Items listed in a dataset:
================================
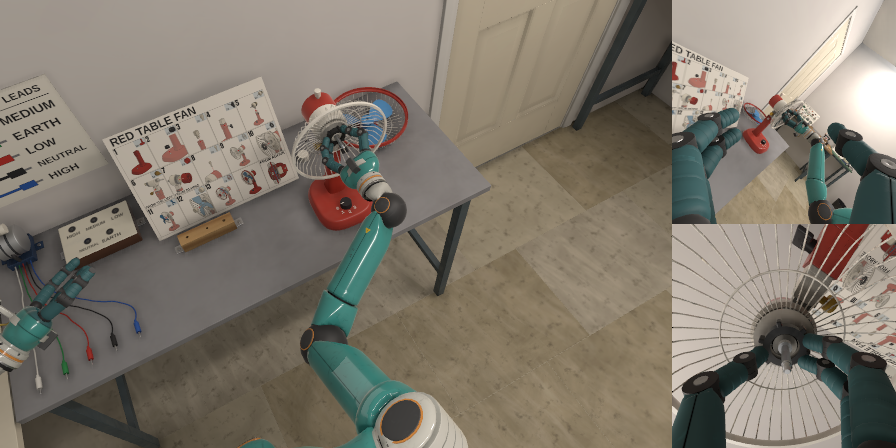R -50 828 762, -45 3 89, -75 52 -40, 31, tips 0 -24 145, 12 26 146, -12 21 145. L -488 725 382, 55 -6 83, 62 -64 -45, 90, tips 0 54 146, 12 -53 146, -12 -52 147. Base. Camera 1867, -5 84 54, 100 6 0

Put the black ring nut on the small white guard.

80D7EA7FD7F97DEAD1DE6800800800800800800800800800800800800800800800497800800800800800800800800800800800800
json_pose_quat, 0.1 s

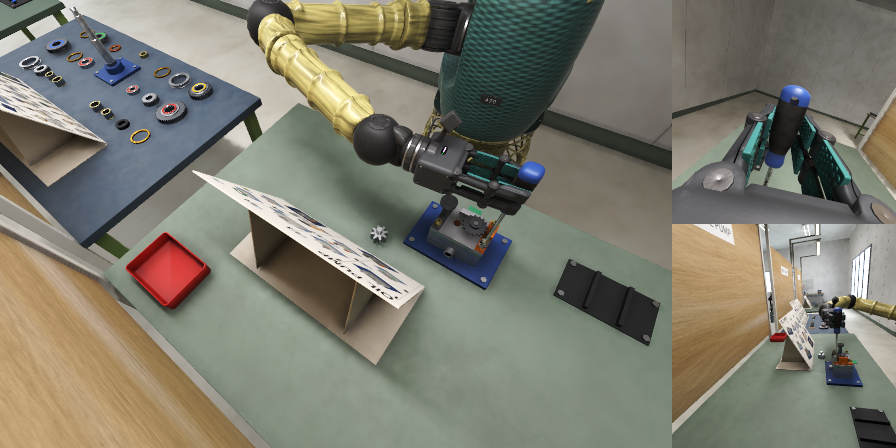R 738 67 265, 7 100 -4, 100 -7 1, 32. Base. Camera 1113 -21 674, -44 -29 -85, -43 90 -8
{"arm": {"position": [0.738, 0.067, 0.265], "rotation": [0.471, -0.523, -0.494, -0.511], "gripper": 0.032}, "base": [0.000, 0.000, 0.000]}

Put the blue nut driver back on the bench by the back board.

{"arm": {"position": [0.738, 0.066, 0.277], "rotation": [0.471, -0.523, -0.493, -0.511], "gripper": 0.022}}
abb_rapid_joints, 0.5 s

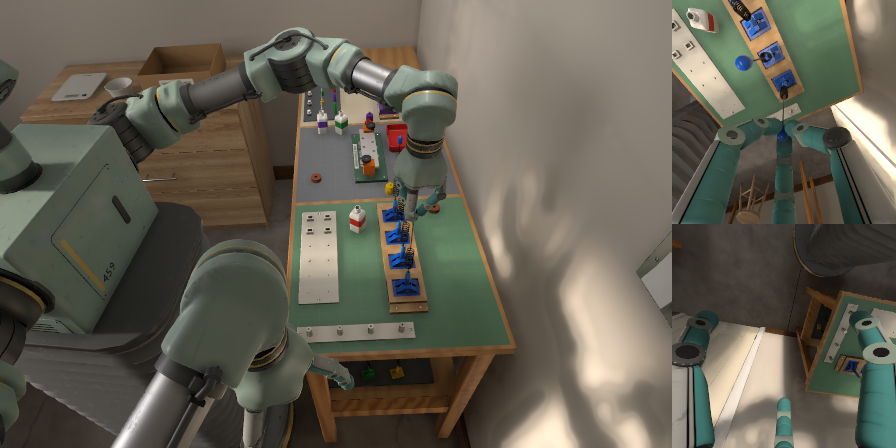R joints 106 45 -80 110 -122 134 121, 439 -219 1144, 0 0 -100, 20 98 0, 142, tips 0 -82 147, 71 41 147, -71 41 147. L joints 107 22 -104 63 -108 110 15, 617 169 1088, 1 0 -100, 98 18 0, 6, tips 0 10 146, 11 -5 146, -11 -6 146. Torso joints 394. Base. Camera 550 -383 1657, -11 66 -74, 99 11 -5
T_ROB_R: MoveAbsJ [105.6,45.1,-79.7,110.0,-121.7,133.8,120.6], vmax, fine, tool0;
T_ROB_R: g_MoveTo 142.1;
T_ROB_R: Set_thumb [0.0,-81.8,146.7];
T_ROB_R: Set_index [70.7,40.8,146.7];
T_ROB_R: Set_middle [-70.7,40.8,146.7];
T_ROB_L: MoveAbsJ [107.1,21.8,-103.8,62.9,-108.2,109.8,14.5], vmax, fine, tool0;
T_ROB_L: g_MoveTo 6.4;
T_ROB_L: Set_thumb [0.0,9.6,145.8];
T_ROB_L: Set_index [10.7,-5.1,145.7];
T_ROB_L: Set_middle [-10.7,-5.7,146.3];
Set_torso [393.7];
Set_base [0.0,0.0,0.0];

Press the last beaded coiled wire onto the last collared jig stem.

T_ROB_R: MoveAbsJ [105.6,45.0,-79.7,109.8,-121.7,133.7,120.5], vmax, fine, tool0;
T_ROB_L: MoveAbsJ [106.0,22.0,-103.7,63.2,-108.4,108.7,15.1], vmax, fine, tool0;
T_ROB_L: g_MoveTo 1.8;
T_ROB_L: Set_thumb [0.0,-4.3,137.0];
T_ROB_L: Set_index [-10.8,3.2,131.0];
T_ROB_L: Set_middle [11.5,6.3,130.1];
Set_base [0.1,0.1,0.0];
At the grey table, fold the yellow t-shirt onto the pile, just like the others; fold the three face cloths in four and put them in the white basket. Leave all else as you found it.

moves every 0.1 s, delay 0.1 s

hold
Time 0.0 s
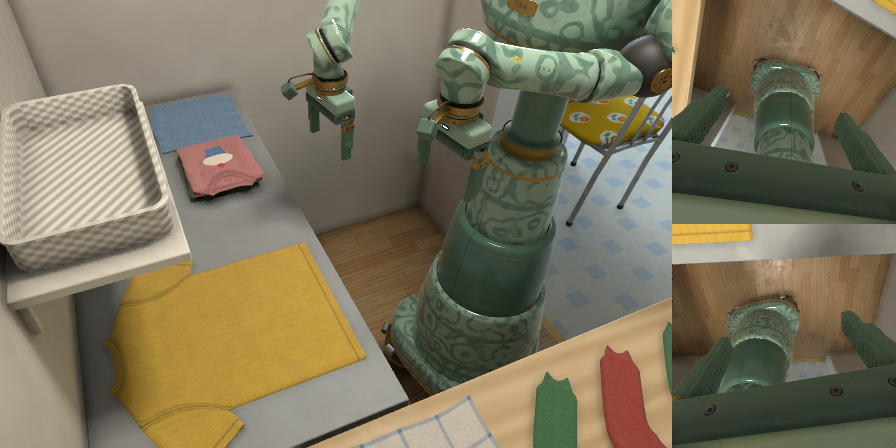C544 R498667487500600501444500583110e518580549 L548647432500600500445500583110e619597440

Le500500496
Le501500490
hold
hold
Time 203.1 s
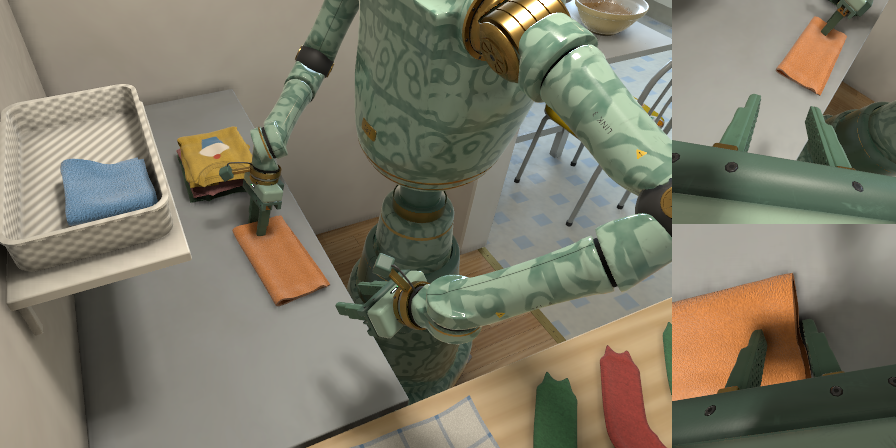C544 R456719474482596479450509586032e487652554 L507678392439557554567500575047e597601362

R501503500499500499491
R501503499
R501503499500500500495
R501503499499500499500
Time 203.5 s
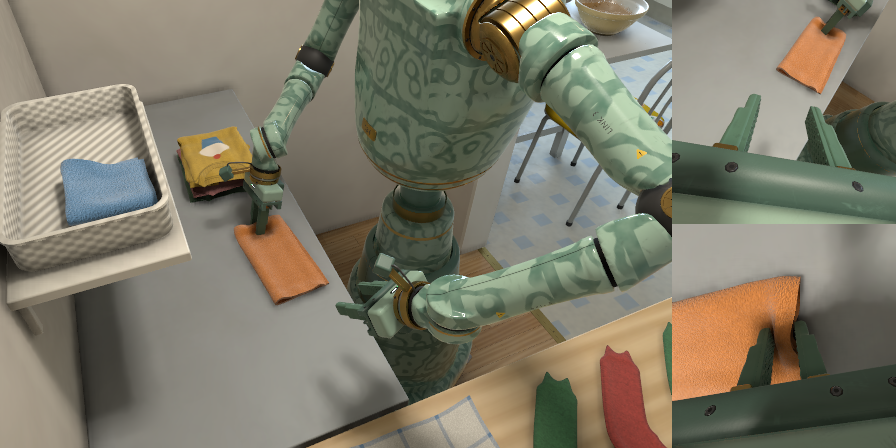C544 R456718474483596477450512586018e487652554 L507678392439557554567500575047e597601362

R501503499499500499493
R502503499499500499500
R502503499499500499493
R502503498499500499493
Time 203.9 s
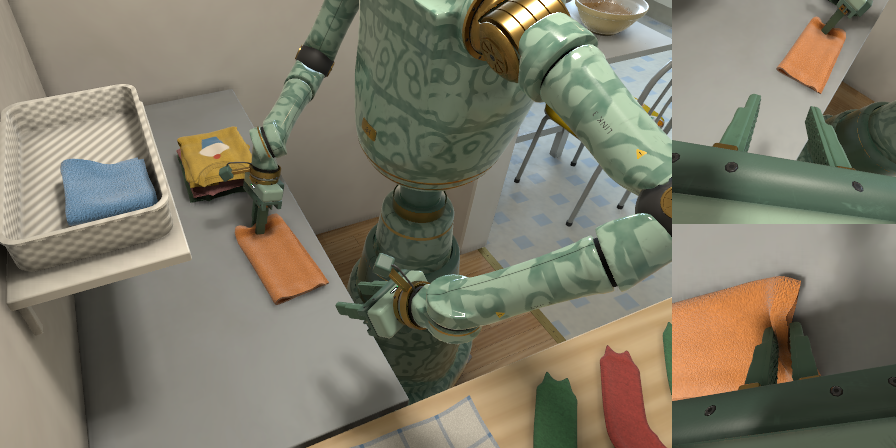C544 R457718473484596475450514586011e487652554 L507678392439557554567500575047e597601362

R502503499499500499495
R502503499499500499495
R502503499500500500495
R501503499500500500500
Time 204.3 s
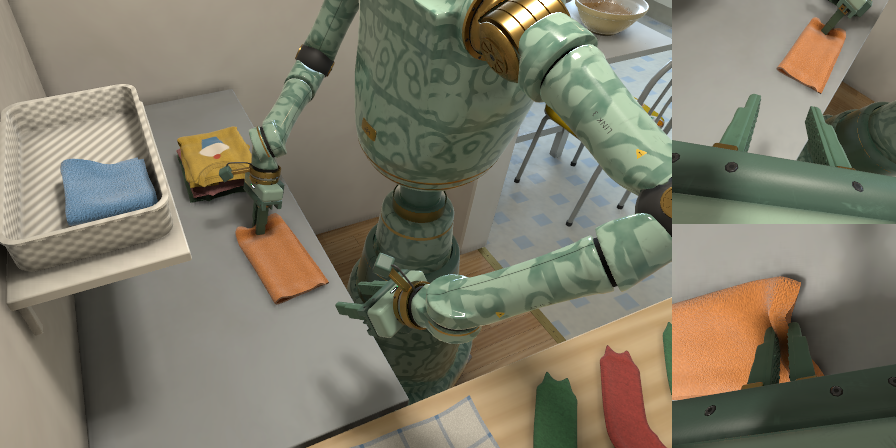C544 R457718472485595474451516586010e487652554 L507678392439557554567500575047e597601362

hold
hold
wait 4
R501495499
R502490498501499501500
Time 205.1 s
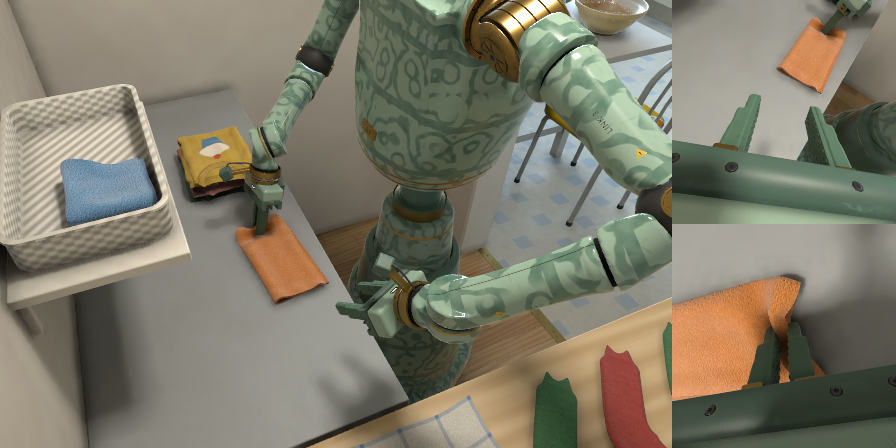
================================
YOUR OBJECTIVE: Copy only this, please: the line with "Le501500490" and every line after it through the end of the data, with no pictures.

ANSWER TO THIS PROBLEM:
Le501500490
hold
hold
Time 203.1 s
C544 R456719474482596479450509586032e487652554 L507678392439557554567500575047e597601362

R501503500499500499491
R501503499
R501503499500500500495
R501503499499500499500
Time 203.5 s
C544 R456718474483596477450512586018e487652554 L507678392439557554567500575047e597601362

R501503499499500499493
R502503499499500499500
R502503499499500499493
R502503498499500499493
Time 203.9 s
C544 R457718473484596475450514586011e487652554 L507678392439557554567500575047e597601362

R502503499499500499495
R502503499499500499495
R502503499500500500495
R501503499500500500500
Time 204.3 s
C544 R457718472485595474451516586010e487652554 L507678392439557554567500575047e597601362

hold
hold
wait 4
R501495499
R502490498501499501500
Time 205.1 s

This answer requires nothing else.